先月31日、ホルムズ海峡付近の船舶。ロイター=聯合ニュース
14日(現地時間)、ロンドンのICE先物取引所で、11月引き渡し分の北海ブレント原油先物は前営業日比1.02%高の1バレル=105.68ドルで取引を終えた。ニューヨーク商業取引所では、ウエスト・テキサス・インターミディエート(WTI)先物の10月引き渡し分も、1.34%高の1バレル=101.39ドルで取引を終えた。
今回の原油価格上昇の決定的な要因となったのは、イラクからのドローン攻撃によって、サウジの「東西石油パイプライン(East-West Pipeline)」の稼働が停止したことだ。
全長1200キロ、1日最大700万バレルの輸送能力を持つこのパイプラインは、サウジ東部の油田地帯からアラビア半島を横断し、西部の紅海沿岸にあるヤンブー港へ原油を送る。ホルムズ海峡を通らずに原油を輸出できるサウジ最大の迂回ルートで、重要な役割を担っている。
しかし、パイプラインのポンプ施設などが攻撃を受け、稼働が全面的に停止したことで、原油市場では供給ショックへの懸念が高まった。
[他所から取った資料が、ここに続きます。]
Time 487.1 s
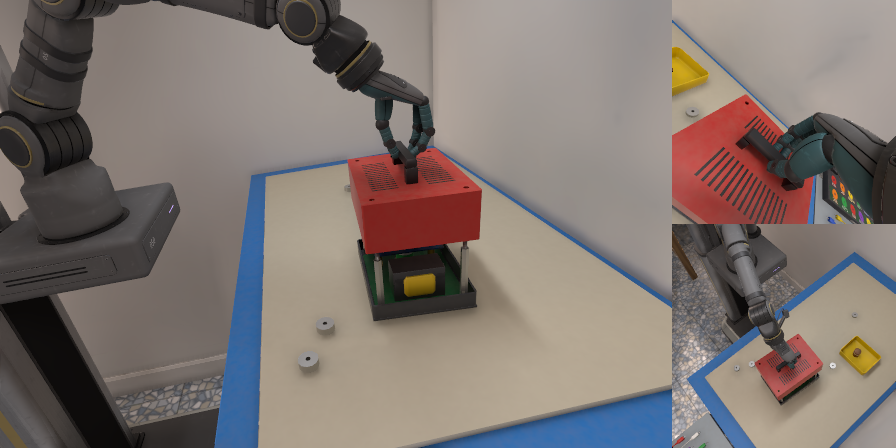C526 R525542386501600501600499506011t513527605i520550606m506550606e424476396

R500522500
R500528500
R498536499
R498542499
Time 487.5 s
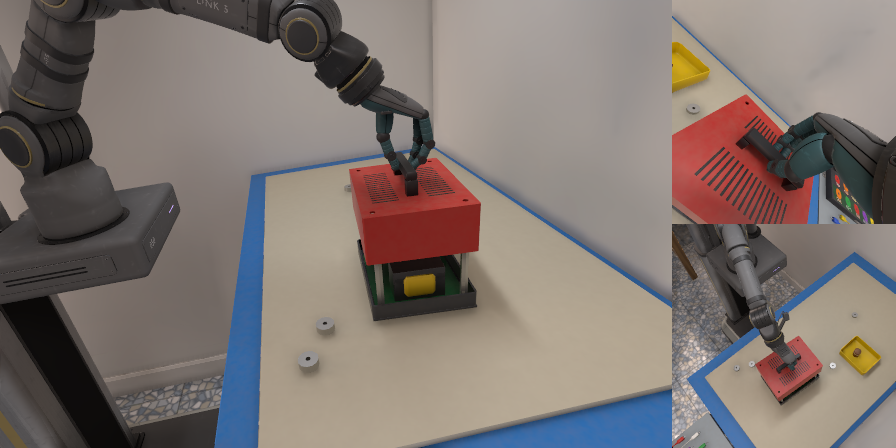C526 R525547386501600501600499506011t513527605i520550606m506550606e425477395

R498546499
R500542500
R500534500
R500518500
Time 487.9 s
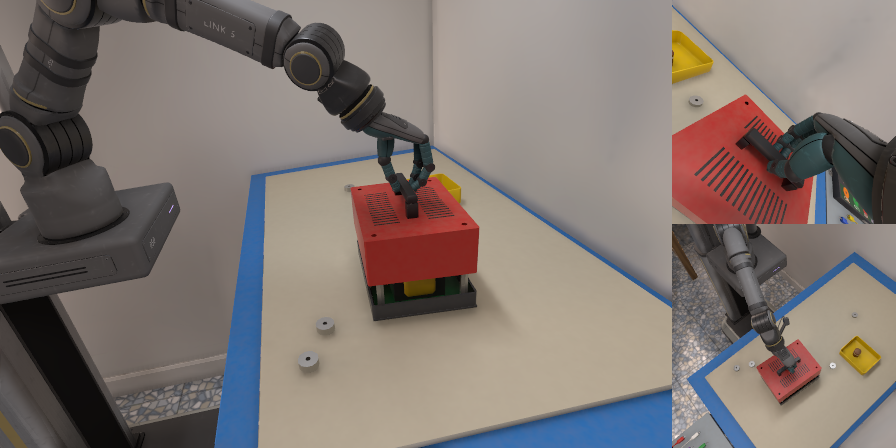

サウジ当局は、正確な被害規模や稼働再開の時期を明らかにしていない。
市場の専門家は、ヤンブー港に保有する1500万バレルの備蓄原油や、ポンプを迂回する措置などにより、短期的な輸出への支障は抑えられると分析した。
ただ、パイプラインの輸送障害が1カ月以上に及べば、サウジの原油輸出が最大1億2000万バレル分滞り、原油価格の急騰は避けられないとみている。
一方、ドナルド・トランプ米大統領が同日、トゥルース・ソーシャルで「イランは早急な合意を切実に望んでいる」と述べ、中東情勢を巡る交渉の可能性を示唆したことから、原油価格は取引終盤に上げ幅を大きく縮小した。
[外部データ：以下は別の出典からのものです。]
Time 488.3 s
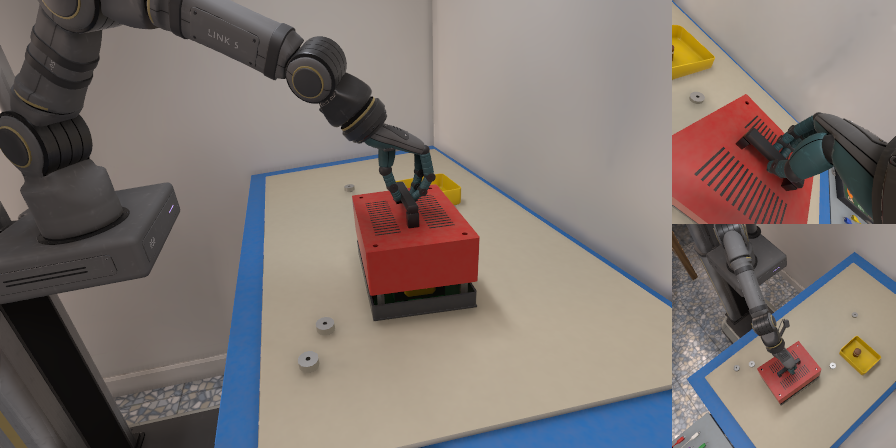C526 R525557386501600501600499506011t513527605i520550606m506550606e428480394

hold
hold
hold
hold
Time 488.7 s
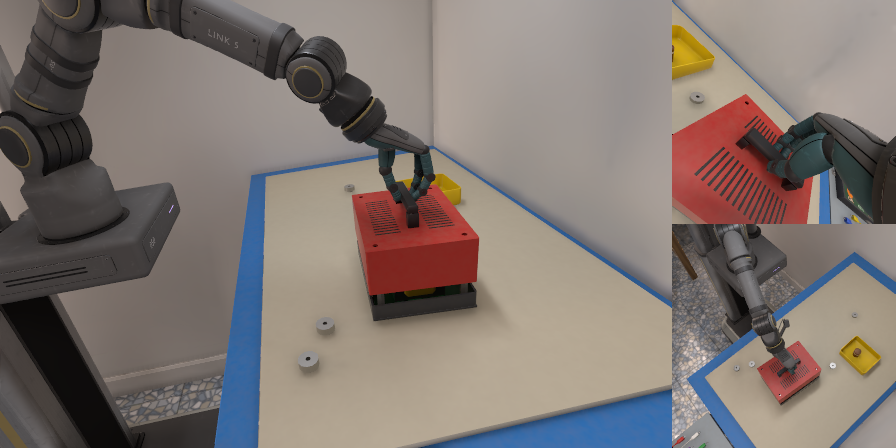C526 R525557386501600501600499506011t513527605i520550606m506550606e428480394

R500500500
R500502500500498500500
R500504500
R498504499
また、イランと湾岸諸国がホルムズ海峡問題について協議する予定だったオマーンでの会談は、パイプライン攻撃の影響で急きょ延期された。
さらに、イエメンの反政府武装組織フーシ派が、紅海の入り口に位置するバブ・エル・マンデブ海峡の要衝、ペリム島を掌握したと伝えられ、紅海経由の原油の迂回輸送ルート全体に対する不安が一段と高まっている。